- Nasarkhasiabad Location within Iran
- Coordinates: 33°18′32″N 47°24′38″E﻿ / ﻿33.30889°N 47.41056°E
- Country: Iran
- Province: Lorestan
- County: Rumeshkan
- District: Suri
- Rural District: Suri

Population (2016)
- • Total: 655
- Time zone: UTC+3:30 (IRST)

= Nasarkhasiabad =

Village in Lorestan province, Iran

Nasarkhasiabad (نسارخاصي اباد) (Note: Also romanized as Nasārkhāṣīābād) is a village in Suri Rural District (Note: Formerly Rumeshkan-e Gharbi Rural District) of Suri District in Rumeshkan County, Lorestan province, Iran.

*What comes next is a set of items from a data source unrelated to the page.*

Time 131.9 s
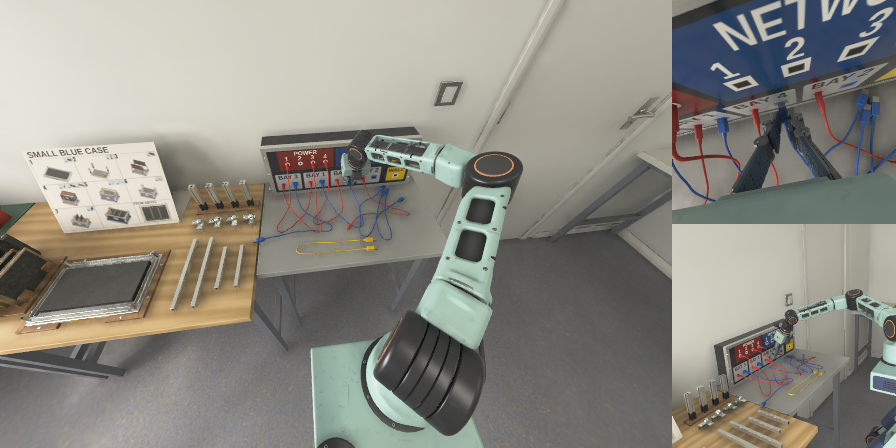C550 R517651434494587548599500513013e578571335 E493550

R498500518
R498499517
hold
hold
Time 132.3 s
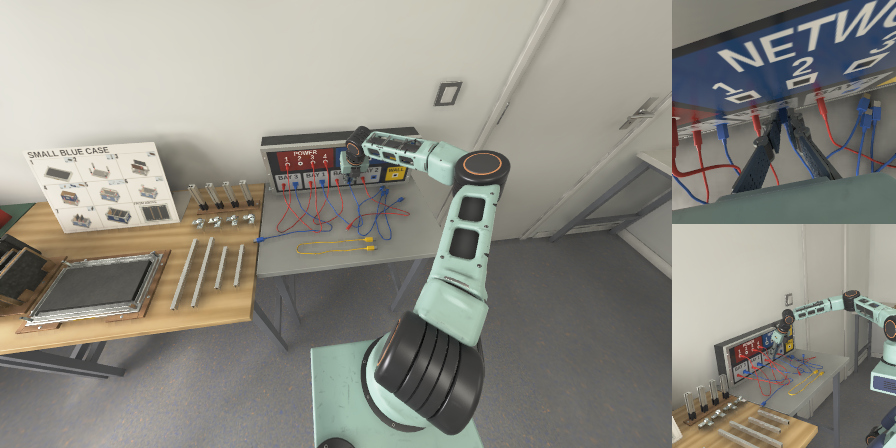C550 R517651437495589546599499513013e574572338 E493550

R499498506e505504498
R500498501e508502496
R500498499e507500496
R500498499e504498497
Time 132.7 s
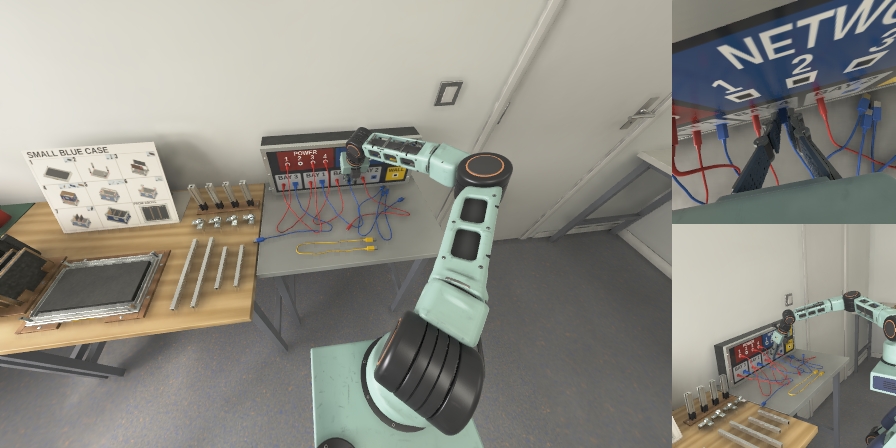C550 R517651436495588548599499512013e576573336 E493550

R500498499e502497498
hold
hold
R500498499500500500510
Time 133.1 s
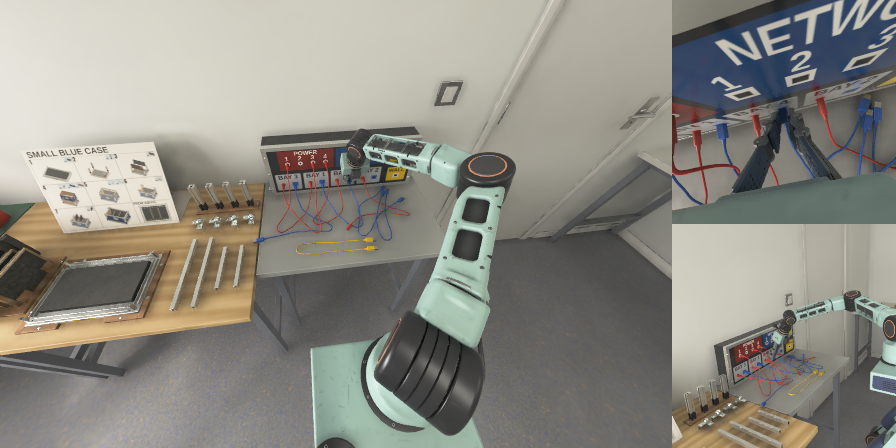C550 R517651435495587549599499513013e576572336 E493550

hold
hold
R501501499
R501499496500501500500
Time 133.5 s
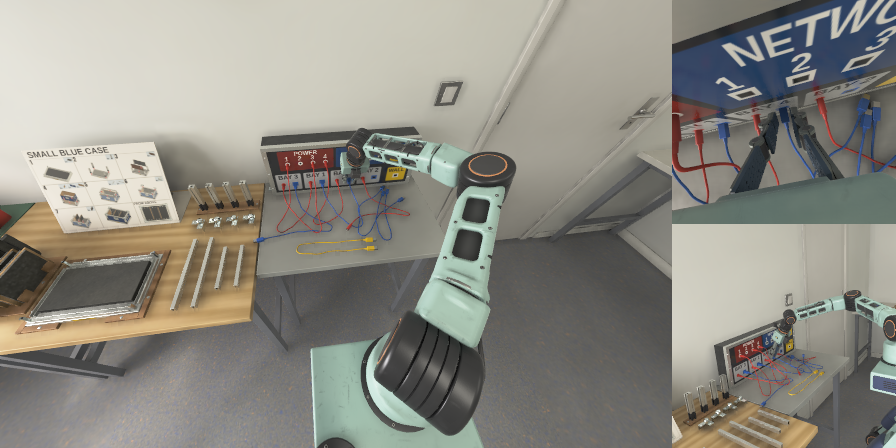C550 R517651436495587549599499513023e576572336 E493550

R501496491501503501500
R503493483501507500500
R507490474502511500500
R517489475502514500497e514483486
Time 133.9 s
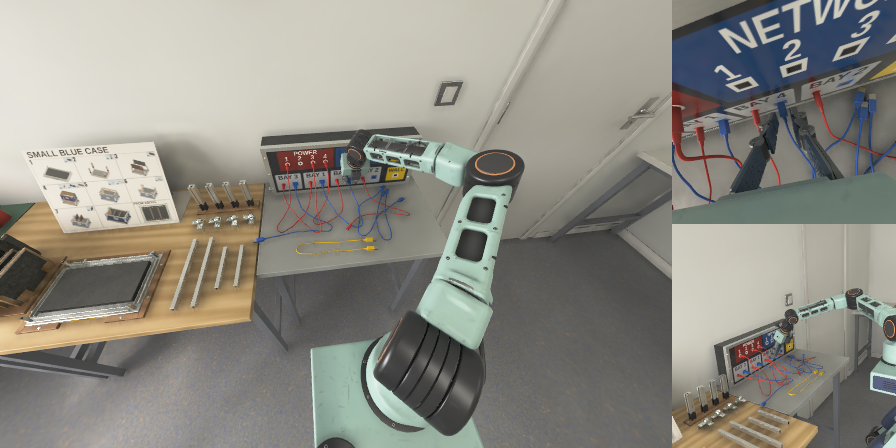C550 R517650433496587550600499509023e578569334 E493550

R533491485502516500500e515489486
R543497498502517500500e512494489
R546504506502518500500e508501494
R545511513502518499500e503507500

It is between the villages of Azizabad to the northwest, and Padarvand-e Sofla to the southeast.

==Demographics==
===Population===
At the time of the 2006 National Census, the village's population was 558 in 109 households, when it was in Rumeshkan-e Gharbi Rural District (Note: Renamed Suri Rural District) of the former Rumeshkan District in Kuhdasht County. The following census in 2011 counted 626 people in 148 households. The 2016 census measured the population of the village as 655 people in 193 households, by which time the district had been separated from the county in the establishment of Rumeshkan County. The rural district was transferred to the new Suri District and renamed Suri Rural District.